There have been a couple of days where the house was perfect. No dirty dishes or floors, no laundry and the beds were made. And I thought, the baby can come today, today would be a good day. He hasn't, but the thought now crosses my mind e.v.e.r.y day. Would today be a good day?

I didn't think I was out to defy gravity, but it seems this kiddo made his way back on up. My ribs and bra are a little too crowded and that whole breathing thing… it's a miracle most of the time humans don't have to worry about that. Yet I still feel really swollen and sore like a head is ready to fall out of my vagina. How long is he really? I mean this whole human being growing inside you thing - straight up crazy. 

Today was my 37 week apt and for the first time I had to wait and for a really long time in a steamy room (it doesn't take much to make me hot), hungry, thirsty & naked. I mean they told me the doctor would be in and I should get undressed, but these fluffy thighs were sweaty and after a little bit of time I was VERY uncomfortable and put my pants back on. Lexi kept trying to take that paper cover away from me. She was great, but only because I let her kidnap my phone and watch Elsa Youtube clips when the day before I banned her from TV because she gets this HUGE attitude every time it's time to move on to something else. Like literally, the world ends. We do not understand the concept of "this is the last show." We can talk about this recent attitude another day.

But back to me and my death apt - they were able to confirm the butt vs the head I even got to see his little head briefly (luckily he is still head first), but mostly I just got a good glimpse of his really long spinal cord. Since she did the cervix check last week with the group b test I was kind of interested in the progress except when she said there was NO PROGRESS. I mean just lie to me, a little. Make this whole naked, spread your legs open experience worth it, but no. And I gained another 2 lbs, which places me 5 pounds shy of where I was with Lexi. Bring on more stretch marks - what's a couple more.

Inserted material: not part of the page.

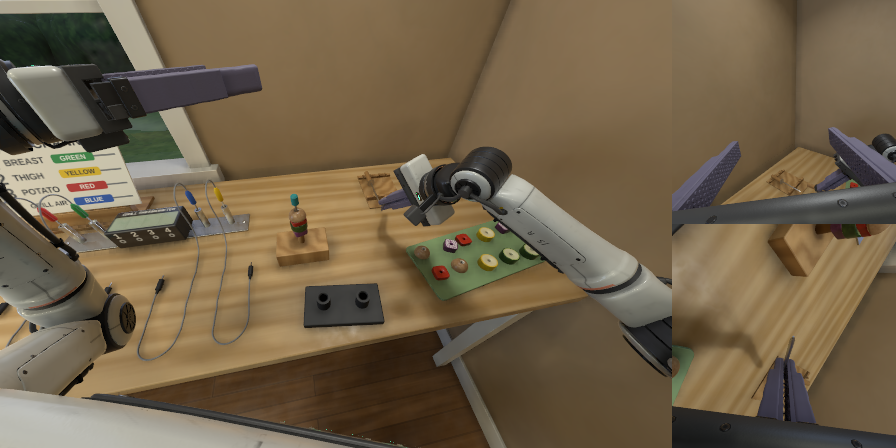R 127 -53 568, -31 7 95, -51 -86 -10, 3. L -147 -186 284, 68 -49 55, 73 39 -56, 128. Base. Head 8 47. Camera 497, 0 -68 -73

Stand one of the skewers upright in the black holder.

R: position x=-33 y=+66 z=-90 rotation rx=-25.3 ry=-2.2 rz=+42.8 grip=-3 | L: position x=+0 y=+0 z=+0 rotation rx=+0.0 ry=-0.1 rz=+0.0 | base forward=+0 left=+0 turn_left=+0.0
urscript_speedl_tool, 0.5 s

Truth be told, I could use another week at work and it's probably good the boy is plumping up and I still have some time to finalize his name and actually sleep through the night. I wake up several times to roll around (basically I wake up unable to breathe cause I ended up on my back), but I go back to bed quickly. I know I'll miss these 10 hour sleep nights. I'll miss just having to get one child in the car and not needing to haul a diaper bag around. I'll miss no diapers and milk-free boobs. But certainly, the baby outweighs the terror that is about to shock our system. 

My sister-in-law was kind enough to come over to take a few maternity photos (another check off the list). I warned her I was going to be bossy and needy, especially when I had desires, but unsure about what my face and our little apt (with low light UT pollution clouds) would allow. However, she got a couple perfect shots for me. The lighting wasn't helping me look photogenic head on, but I like the b&w "look away" theme that happened instead. Lexi even tried to cooperate with fake laughs and all, but where is Mr Smith? We didn't even ask. I'm saving up points for family photos.